The 2008 Election is nearly over, and it is one for the history books. With Senator Obama well on his way to becoming President Obama, I thought I would share with you some of the things that I worry about, regardless of my feelings about the election outcome itself, which pleases me greatly. I really do not have answers for these things; only concerns.
How Well Can Barack Obama Bond with Other Politicians?
Politics is perhaps the ultimate “people business.” We know for certain that Barack Obama is outstanding in his ability to bond with voters from a distance – in speeches, on television, at public events, etc. What I cannot determine at this point is whether Barack Obama can bond well with people up close – with his cabinet members, with the leadership of the House and the Senate, and with the myriad of other people on whom his Presidency will depend.
It’s a legitimate question and “interpersonal skill” is a talent that is simply invaluable in a President. Jimmy Carter was, for example, very intelligent, and an excellent and able campaigner, who I did get to watch up close, but he and his staff were simply disasters when it came to the insider’s game in Washington.
I have admired Jimmy Carter much more as a world citizen than I ever admired him in Washington, D.C., where his loner mentality and aloofness wore thin very quickly. The problem Carter had was the discontinuity between his campaign personality, which was all “southern hospitality and graciousness” and his real personality, which was cool, aloof, and often downright unfriendly. Many of the people on staff were just like him.

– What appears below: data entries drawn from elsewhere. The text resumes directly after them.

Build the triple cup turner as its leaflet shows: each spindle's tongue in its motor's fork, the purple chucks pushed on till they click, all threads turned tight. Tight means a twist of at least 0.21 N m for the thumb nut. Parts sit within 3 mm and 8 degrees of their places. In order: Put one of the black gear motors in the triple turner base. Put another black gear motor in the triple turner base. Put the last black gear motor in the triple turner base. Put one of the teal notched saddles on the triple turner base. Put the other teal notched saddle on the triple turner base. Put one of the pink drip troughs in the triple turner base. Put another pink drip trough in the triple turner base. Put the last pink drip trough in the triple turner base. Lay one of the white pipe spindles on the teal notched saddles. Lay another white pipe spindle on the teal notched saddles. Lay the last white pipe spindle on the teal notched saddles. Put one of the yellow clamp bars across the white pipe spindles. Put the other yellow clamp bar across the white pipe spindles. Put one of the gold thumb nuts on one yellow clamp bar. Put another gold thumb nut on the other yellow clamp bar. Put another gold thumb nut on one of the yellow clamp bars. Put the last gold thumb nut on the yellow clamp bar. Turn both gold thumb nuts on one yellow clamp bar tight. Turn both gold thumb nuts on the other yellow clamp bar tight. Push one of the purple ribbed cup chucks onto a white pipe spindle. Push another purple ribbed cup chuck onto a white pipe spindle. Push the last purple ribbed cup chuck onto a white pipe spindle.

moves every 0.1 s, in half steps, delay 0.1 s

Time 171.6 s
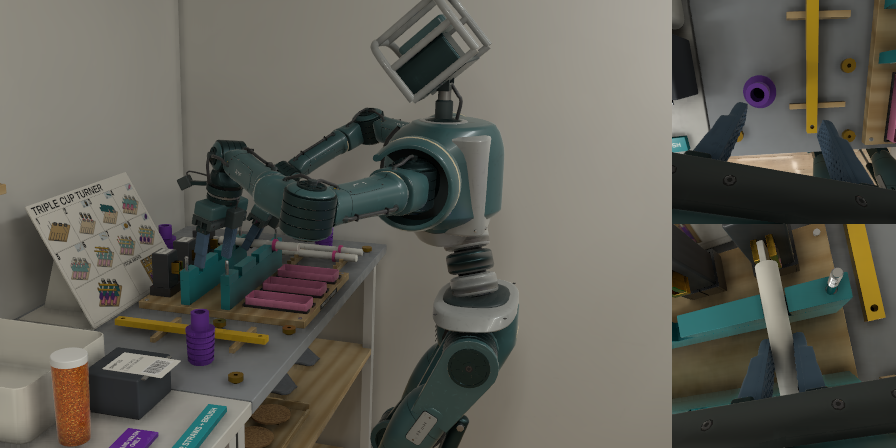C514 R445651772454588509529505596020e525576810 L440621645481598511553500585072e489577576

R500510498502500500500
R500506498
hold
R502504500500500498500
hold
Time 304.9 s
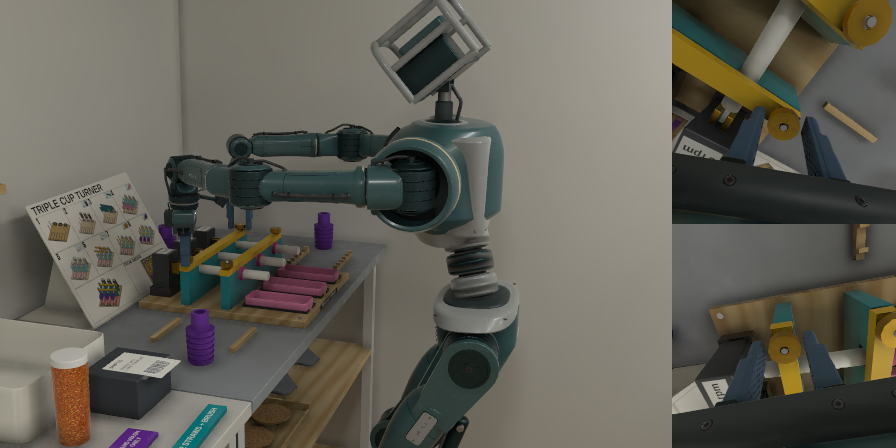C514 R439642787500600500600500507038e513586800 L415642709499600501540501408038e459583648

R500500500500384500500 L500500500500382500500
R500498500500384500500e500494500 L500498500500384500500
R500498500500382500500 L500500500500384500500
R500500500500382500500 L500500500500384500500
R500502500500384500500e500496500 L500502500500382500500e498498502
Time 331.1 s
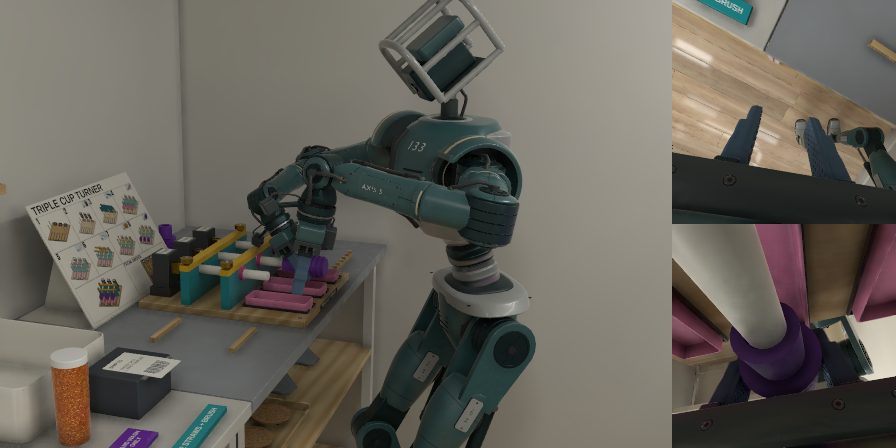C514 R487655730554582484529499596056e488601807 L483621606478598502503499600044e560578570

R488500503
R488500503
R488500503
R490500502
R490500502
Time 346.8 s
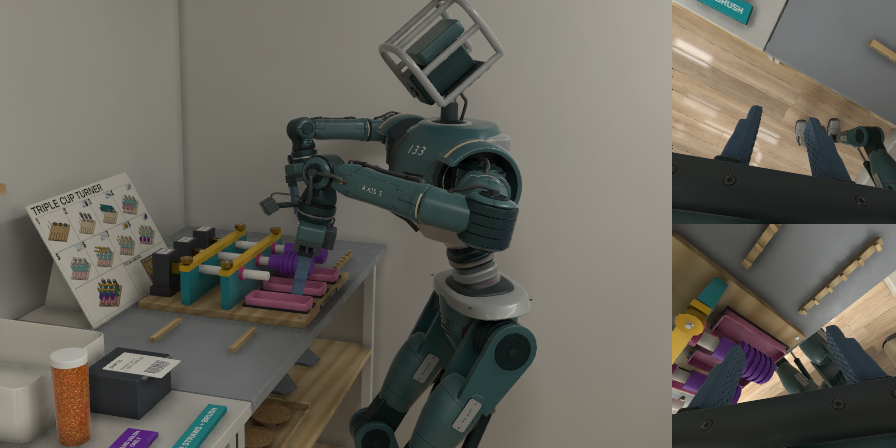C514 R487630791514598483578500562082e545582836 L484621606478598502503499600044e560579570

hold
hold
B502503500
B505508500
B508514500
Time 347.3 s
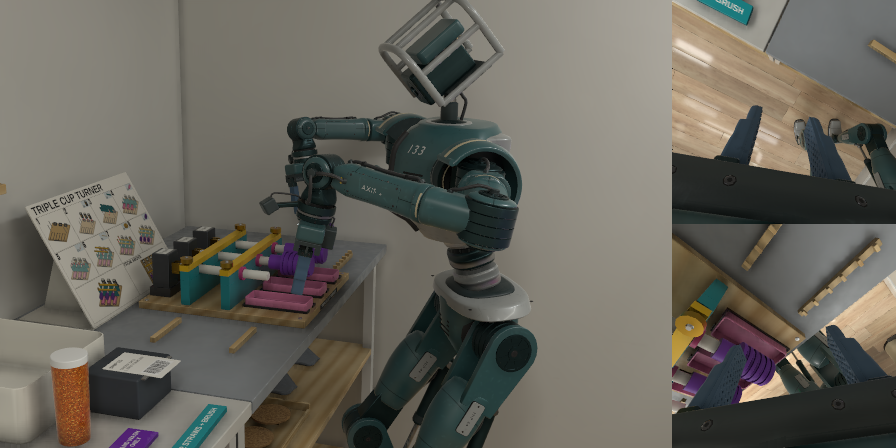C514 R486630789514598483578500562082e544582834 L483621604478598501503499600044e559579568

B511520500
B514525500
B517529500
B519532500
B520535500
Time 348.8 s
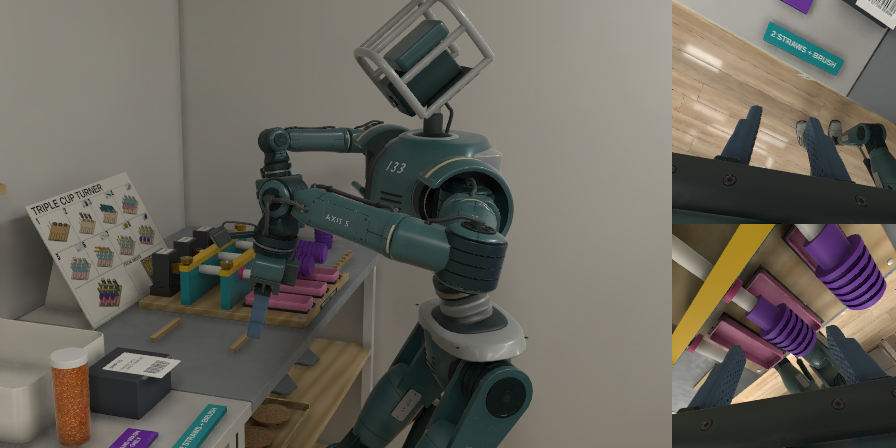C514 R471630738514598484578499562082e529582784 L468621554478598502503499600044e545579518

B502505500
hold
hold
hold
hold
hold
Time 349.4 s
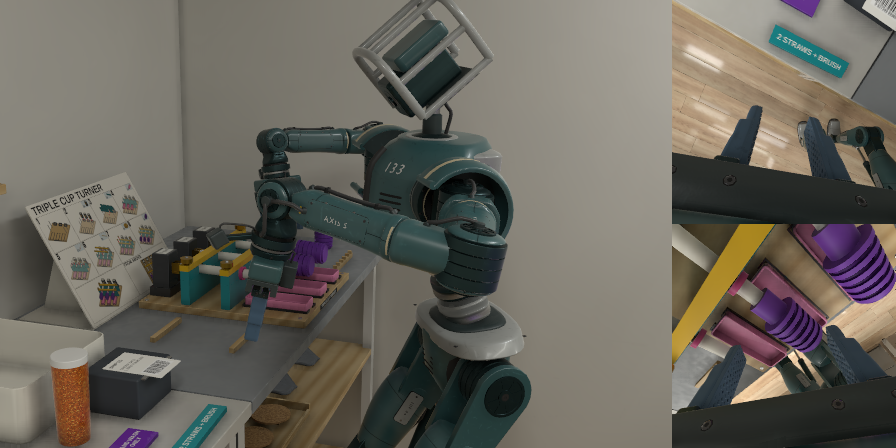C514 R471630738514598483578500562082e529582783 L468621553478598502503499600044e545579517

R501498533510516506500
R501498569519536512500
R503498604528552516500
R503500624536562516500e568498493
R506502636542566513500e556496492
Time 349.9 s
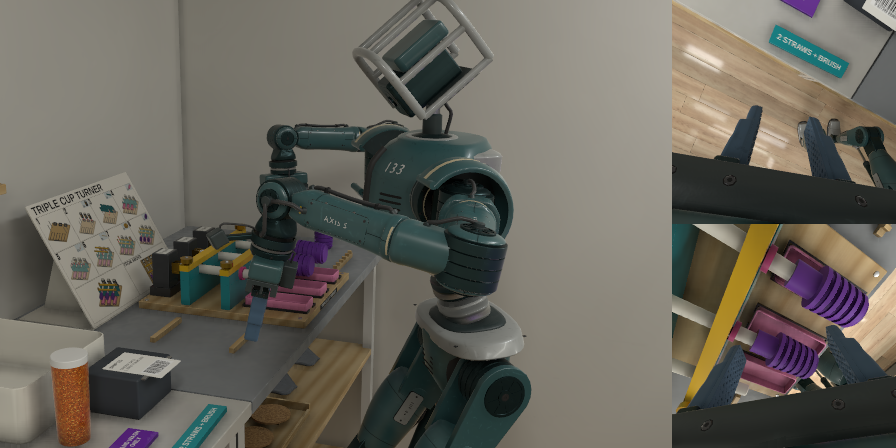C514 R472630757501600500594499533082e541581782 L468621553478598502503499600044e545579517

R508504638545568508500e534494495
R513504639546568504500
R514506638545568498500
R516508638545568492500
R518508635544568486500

Carter was replaced by the ultimate “people person” in modern politics, President Ronald Reagan. Whereas Reagan’s policies would earn him many enemies, he had a gift for the small gestures of humanity and kindness , and a genuine warmth, that made him well liked by the people with whom he had to work in Washington, D.C., Republicans and Democrats alike. Democratic Speaker Tip O’Neil, on his retirement, jokingly complained that Reagan was simply too personable to dislike, even when he disagreed with him.

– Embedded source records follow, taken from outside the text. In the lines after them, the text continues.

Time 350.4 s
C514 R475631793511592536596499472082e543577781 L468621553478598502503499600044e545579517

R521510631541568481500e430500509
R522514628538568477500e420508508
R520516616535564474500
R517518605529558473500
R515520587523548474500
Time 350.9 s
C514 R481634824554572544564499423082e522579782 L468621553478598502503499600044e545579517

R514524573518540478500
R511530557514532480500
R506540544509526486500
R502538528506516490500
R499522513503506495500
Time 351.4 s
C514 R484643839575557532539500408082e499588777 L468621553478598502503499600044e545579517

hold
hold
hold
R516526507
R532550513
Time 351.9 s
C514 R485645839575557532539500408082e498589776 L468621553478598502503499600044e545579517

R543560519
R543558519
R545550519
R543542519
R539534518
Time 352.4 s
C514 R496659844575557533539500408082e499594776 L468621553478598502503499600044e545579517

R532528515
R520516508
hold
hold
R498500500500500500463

Bill Clinton is also a natural “people person.” Mayor Rudy Giuliani told me at dinner once that he thought Bill Clinton was the single more charming person that he had ever met in politics, maybe too charming for his own good. I never met Clinton, but many others have said the same thing to me.

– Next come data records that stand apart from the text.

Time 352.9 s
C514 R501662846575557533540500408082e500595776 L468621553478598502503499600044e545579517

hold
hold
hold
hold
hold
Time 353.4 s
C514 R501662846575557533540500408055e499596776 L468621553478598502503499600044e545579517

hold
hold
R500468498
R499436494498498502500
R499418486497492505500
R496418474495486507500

I have never met Barack Obama either, so I do not know him. I was not in St. Thomas on the two occasions when he visited. Does he have the interpersonal charm and warmth – the people skills – to have a successful Presidency? I simply don’t know, but I worry about it. He faces a huge crisis of confidence in our American institutions where “up close and personal” people skills can make or break him, so I expect that we will all find out soon enough how skilled he is for his role.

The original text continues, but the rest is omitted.